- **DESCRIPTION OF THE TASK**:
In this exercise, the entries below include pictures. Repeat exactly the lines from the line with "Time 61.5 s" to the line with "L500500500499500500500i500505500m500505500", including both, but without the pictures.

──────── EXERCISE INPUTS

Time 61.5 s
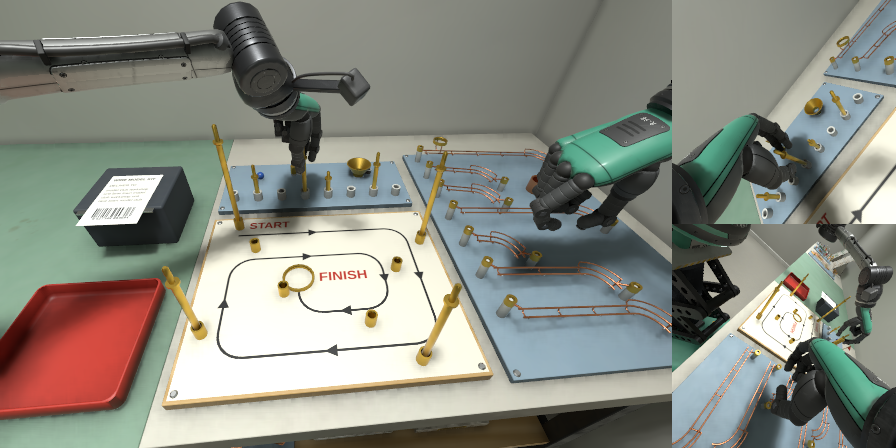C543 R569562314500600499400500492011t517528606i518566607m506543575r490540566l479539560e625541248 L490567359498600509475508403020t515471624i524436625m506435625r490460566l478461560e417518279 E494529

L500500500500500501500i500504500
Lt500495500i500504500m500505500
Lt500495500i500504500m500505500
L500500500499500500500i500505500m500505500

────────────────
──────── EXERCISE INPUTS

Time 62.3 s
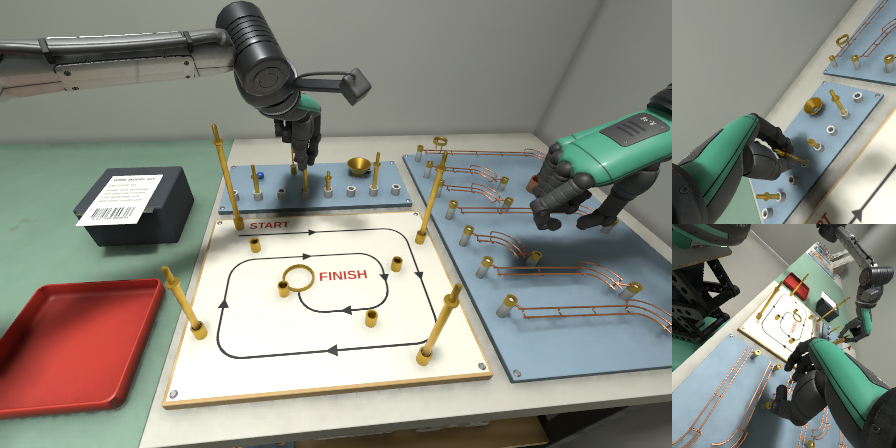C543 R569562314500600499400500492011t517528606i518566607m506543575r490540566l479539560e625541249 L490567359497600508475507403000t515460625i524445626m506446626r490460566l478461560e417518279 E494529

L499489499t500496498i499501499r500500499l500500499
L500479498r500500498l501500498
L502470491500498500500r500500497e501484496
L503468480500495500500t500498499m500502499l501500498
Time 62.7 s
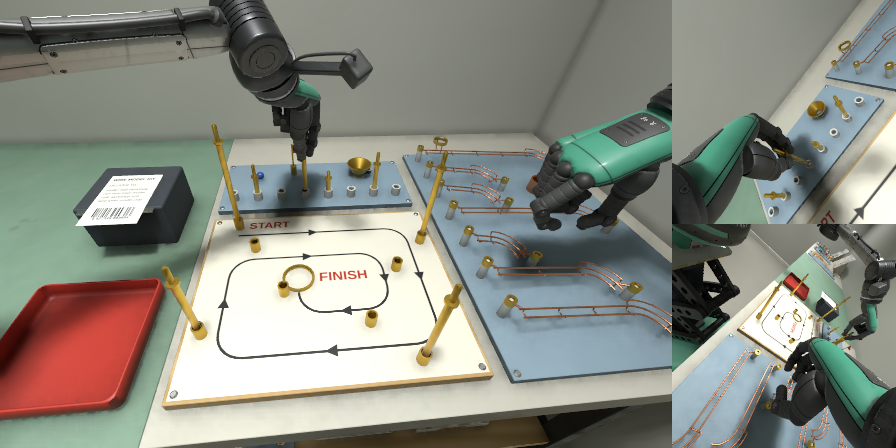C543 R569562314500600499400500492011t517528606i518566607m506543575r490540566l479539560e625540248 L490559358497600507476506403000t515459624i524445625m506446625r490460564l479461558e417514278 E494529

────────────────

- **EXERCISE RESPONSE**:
Time 61.5 s
C543 R569562314500600499400500492011t517528606i518566607m506543575r490540566l479539560e625541248 L490567359498600509475508403020t515471624i524436625m506435625r490460566l478461560e417518279 E494529

L500500500500500501500i500504500
Lt500495500i500504500m500505500
Lt500495500i500504500m500505500
L500500500499500500500i500505500m500505500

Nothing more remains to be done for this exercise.